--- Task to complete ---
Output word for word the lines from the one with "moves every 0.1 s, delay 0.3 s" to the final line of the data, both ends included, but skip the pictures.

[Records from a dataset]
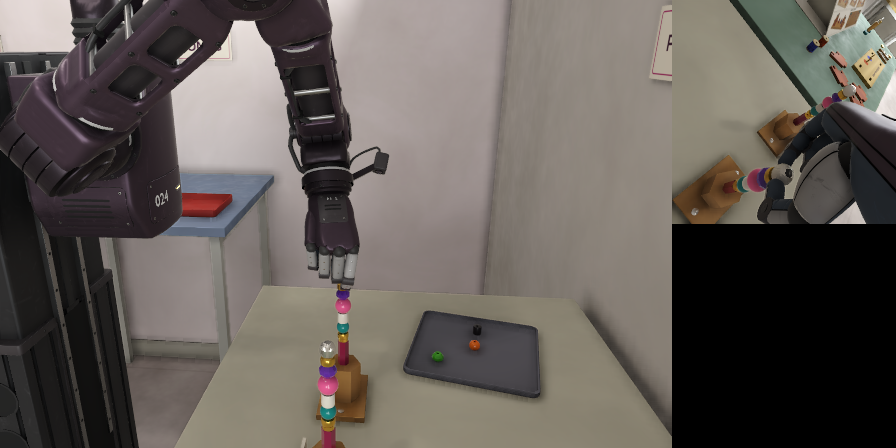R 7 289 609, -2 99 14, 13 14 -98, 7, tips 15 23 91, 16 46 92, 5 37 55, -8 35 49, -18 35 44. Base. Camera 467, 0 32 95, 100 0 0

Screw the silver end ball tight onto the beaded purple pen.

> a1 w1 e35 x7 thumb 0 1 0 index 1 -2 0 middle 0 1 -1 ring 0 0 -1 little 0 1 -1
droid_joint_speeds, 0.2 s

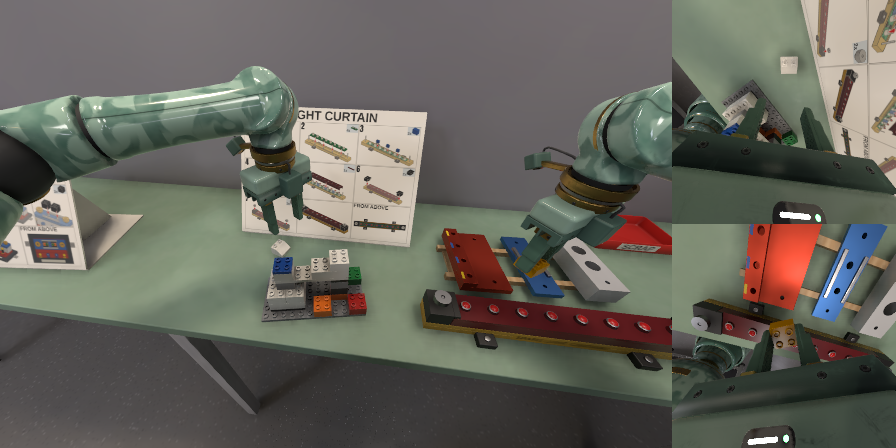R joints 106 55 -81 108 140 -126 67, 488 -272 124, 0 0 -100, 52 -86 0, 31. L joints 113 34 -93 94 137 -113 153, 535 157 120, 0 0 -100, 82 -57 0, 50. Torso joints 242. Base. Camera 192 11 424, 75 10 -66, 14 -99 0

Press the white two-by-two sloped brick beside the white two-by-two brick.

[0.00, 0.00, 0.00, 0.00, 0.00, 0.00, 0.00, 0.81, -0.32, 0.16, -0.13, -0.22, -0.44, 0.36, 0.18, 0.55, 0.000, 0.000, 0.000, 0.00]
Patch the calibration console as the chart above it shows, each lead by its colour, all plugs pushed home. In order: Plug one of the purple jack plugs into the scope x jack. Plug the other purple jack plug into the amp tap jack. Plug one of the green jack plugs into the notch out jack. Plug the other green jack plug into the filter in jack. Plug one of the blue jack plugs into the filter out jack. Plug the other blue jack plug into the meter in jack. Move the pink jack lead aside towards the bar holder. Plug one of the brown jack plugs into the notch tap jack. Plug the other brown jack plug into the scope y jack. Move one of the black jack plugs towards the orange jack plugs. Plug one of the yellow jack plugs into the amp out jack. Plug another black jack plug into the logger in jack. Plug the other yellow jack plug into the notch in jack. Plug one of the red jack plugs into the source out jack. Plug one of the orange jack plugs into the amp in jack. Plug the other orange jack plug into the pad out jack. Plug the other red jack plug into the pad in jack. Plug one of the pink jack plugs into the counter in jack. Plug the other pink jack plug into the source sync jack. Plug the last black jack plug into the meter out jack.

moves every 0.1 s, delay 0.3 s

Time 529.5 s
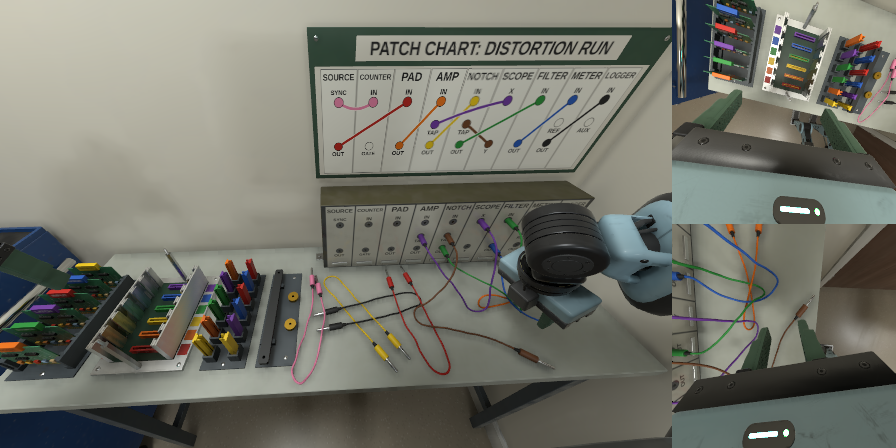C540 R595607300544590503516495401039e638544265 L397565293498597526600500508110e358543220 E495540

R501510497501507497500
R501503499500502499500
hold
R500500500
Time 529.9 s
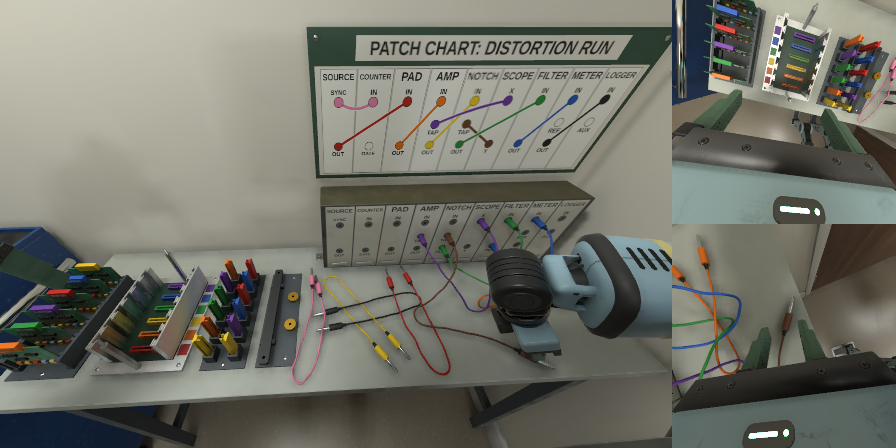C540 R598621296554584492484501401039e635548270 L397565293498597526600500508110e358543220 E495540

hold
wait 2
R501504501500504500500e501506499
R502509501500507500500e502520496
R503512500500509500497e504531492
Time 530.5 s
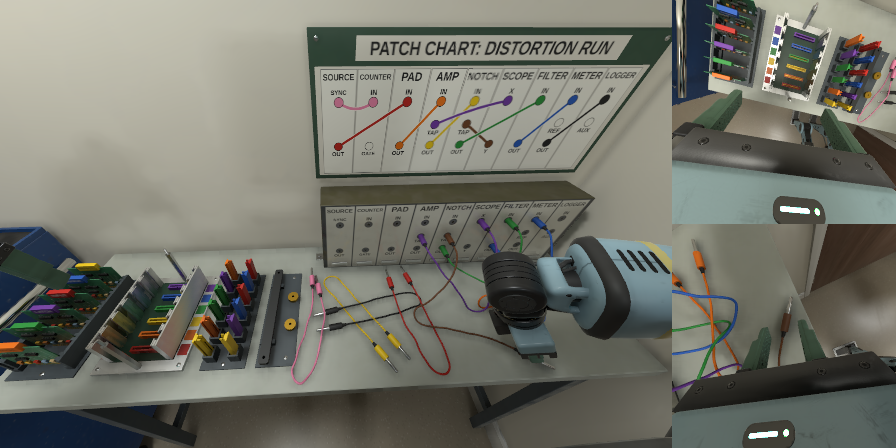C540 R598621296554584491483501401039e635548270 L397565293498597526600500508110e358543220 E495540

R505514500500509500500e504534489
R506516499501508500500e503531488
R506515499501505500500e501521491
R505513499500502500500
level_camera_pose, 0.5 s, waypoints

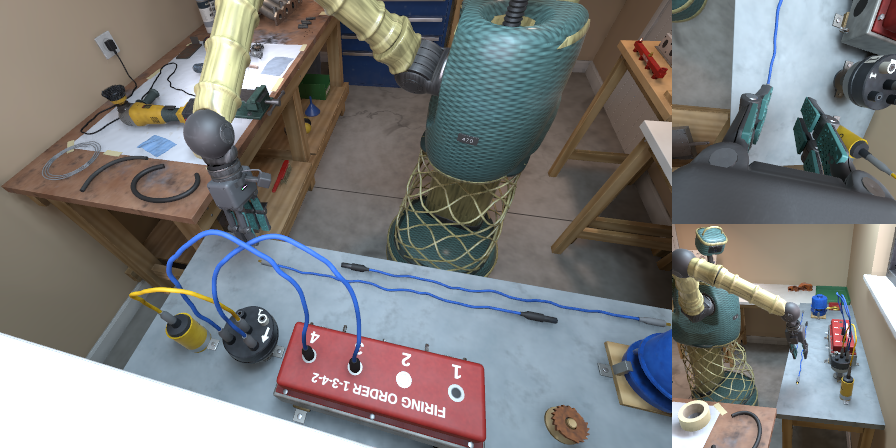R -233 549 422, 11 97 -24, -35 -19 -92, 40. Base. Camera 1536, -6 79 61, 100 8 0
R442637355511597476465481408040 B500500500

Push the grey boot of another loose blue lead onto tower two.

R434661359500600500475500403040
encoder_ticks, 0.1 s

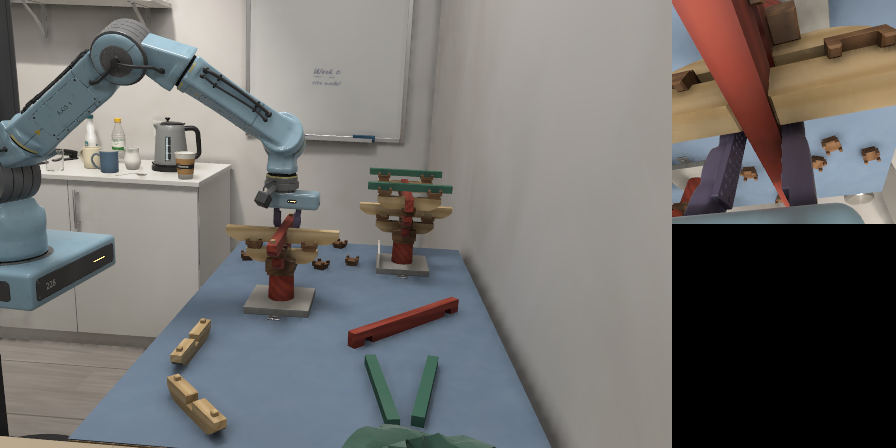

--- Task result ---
moves every 0.1 s, delay 0.3 s

Time 529.5 s
C540 R595607300544590503516495401039e638544265 L397565293498597526600500508110e358543220 E495540

R501510497501507497500
R501503499500502499500
hold
R500500500
Time 529.9 s
C540 R598621296554584492484501401039e635548270 L397565293498597526600500508110e358543220 E495540

hold
wait 2
R501504501500504500500e501506499
R502509501500507500500e502520496
R503512500500509500497e504531492
Time 530.5 s
C540 R598621296554584491483501401039e635548270 L397565293498597526600500508110e358543220 E495540

R505514500500509500500e504534489
R506516499501508500500e503531488
R506515499501505500500e501521491
R505513499500502500500
level_camera_pose, 0.5 s, waypoints

R -233 549 422, 11 97 -24, -35 -19 -92, 40. Base. Camera 1536, -6 79 61, 100 8 0
R442637355511597476465481408040 B500500500

Push the grey boot of another loose blue lead onto tower two.

R434661359500600500475500403040
encoder_ticks, 0.1 s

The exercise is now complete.